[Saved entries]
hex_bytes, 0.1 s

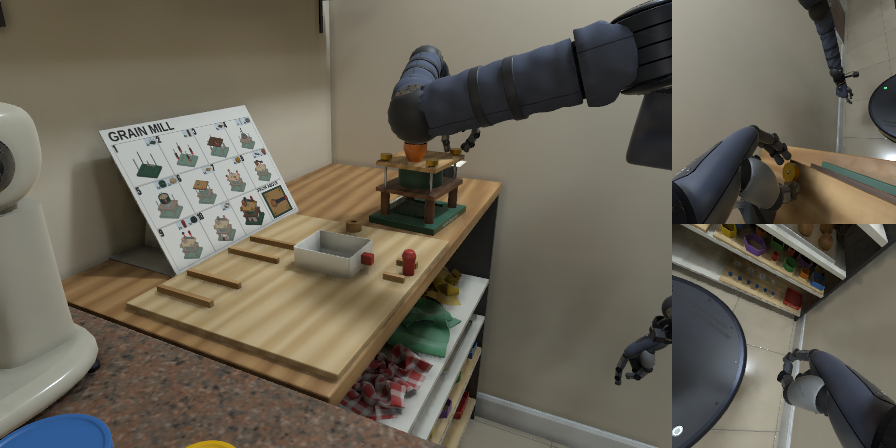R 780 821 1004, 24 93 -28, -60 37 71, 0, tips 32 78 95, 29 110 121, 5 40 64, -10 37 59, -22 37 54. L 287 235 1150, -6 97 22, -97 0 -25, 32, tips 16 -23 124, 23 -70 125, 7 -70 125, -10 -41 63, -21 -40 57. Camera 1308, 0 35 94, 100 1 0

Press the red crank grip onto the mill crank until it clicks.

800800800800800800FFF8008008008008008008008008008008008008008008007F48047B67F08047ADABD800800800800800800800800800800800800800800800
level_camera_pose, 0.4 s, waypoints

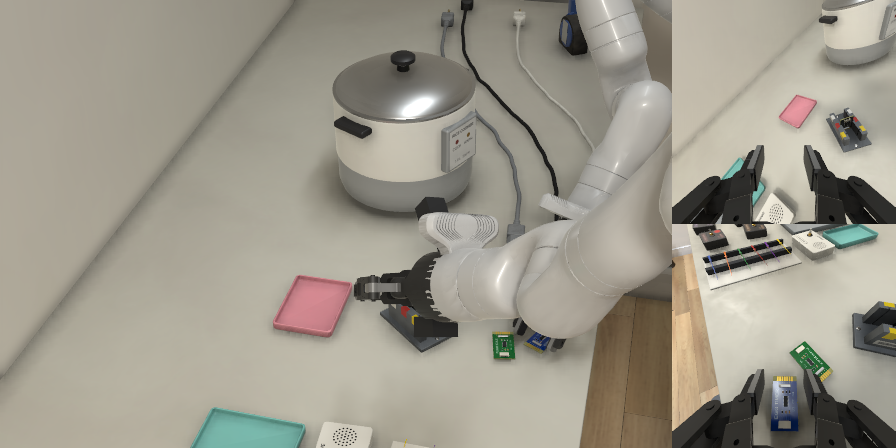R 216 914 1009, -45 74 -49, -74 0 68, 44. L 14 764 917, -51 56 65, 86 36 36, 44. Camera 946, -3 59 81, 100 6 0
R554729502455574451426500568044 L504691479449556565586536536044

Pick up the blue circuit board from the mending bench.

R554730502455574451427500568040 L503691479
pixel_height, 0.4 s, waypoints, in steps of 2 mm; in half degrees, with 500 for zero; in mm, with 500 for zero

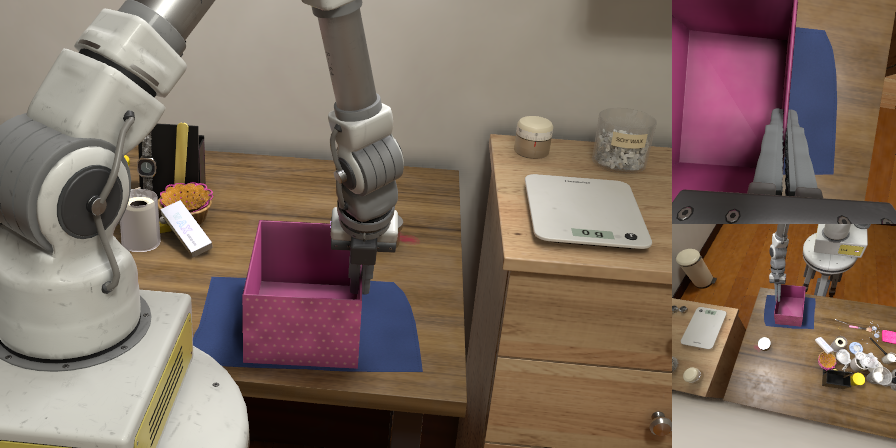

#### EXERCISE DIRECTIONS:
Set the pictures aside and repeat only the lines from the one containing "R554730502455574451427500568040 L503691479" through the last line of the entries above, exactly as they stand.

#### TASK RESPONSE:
R554730502455574451427500568040 L503691479
pixel_height, 0.4 s, waypoints, in steps of 2 mm; in half degrees, with 500 for zero; in mm, with 500 for zero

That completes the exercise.